Reference no: EM133291108
Case: Sarah's Creative Productions is evaluating the construction of a studio complex. The planned site is currently valued at $400,000 but this parcel would not need to be purchased since Sarah's Creative Studios already owns it. (If the company does not use the parcel for this project, it will be sold today for its current value). The studio construction would cost Sarah's Creative Productions $1 Million and would be depreciated for tax purposes using straight-line to a zero salvage over twenty years. Costanza and Benis, LLP is retained as the creative consultant of this project. Mr. Costanza (Constanza and Benis, LLP) is due $25,000 in fees next month for services already rendered in the design stage. Another $25,000 in advance fees is expected to be paid at the end of 2023 to Ms. Benis (Constanza and Benis, LLP) for additional services to be performed if the project is launched.
It is expected that the studio will increase Sarah Creative Production's short-movie production by 5 new releases every year with each of them to bring in $90,000 er year in royalty fees. The operation of the studio will necessitate additional marketing expenditures of $100,000 year and other general expenses of $50,000 per year. Lost fees due to Sarah's (Sarah's Creative Productions) giving up her movie engagements would run at $50,000 per year. Sarah's Creative Productions would be expected to increase its net working capital by $20,000 to accommodate increased investments in movies accounts receivable over the life of the studio ownership- this amount would be recovered at the end of the life of the project. Sarah's Creative Productions intends to sell the site parcel for $400,000 and to sell the studio for an additional $500,000 after 10 years.
The marginal tax rate of Sarah's Creative Production is 40%. For purposes of identifying the timing of cash flows, consider all project related cash flows to occur at the end of the year.

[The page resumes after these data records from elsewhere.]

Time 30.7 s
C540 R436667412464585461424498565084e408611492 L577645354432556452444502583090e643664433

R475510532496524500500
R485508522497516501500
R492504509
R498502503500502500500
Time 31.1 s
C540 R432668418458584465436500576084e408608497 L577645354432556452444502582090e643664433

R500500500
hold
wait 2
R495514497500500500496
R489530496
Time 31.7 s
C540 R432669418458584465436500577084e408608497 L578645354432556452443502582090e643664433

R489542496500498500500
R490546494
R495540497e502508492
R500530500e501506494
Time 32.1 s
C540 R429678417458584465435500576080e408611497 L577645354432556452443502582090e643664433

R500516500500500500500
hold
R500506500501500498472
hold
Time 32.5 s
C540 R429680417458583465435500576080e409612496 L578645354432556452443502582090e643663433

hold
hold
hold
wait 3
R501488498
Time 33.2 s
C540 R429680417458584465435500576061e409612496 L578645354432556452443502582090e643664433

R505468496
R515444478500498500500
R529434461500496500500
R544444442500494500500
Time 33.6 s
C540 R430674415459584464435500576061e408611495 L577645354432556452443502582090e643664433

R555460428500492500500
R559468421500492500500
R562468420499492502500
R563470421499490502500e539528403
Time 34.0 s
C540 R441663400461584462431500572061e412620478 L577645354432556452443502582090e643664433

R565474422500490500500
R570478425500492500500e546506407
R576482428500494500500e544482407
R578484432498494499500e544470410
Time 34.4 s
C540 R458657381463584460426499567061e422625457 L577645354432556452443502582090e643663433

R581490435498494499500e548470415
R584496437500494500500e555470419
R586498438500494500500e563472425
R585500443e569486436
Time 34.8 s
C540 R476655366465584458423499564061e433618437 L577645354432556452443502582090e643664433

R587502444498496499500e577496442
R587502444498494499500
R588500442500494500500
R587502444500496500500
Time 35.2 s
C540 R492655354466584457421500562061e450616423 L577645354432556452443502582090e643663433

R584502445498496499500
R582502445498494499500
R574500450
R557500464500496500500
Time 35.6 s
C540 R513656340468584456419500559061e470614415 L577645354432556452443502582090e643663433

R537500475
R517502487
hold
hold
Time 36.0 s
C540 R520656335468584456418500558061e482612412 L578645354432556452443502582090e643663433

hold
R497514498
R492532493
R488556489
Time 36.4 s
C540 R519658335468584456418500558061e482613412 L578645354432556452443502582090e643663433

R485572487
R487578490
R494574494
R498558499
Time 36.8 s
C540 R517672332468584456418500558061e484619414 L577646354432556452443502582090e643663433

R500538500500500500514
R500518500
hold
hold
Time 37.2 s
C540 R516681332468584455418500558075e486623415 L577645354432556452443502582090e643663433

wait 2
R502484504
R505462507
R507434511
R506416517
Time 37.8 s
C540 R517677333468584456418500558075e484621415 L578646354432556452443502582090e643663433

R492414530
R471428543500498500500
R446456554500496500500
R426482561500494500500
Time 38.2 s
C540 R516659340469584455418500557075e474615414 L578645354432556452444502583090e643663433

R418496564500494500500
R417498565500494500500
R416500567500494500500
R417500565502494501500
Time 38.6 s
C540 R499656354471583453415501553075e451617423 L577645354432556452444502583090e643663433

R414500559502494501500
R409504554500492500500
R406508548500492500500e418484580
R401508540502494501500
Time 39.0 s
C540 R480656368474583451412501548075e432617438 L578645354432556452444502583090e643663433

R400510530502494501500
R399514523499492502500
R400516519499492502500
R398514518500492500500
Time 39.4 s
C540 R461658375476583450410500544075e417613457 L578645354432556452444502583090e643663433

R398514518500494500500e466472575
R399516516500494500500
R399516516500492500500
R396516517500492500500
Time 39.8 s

The construction takes place in 2023, the first year of operations is the year 2024, and the last year of operations is the year 2033. Please show and explain all your answers.
Question 1. What is the initial investment for the project?
Question 2. What is the expected incremental operating third year cash flow?
Question 3. What is the incremental non-operating 25th year cash flow?
Question 4. What is the NPV of this project if the discount rate is 10%
Question 5. Are there any sunk costs and opportunity costs? If yes, what are they?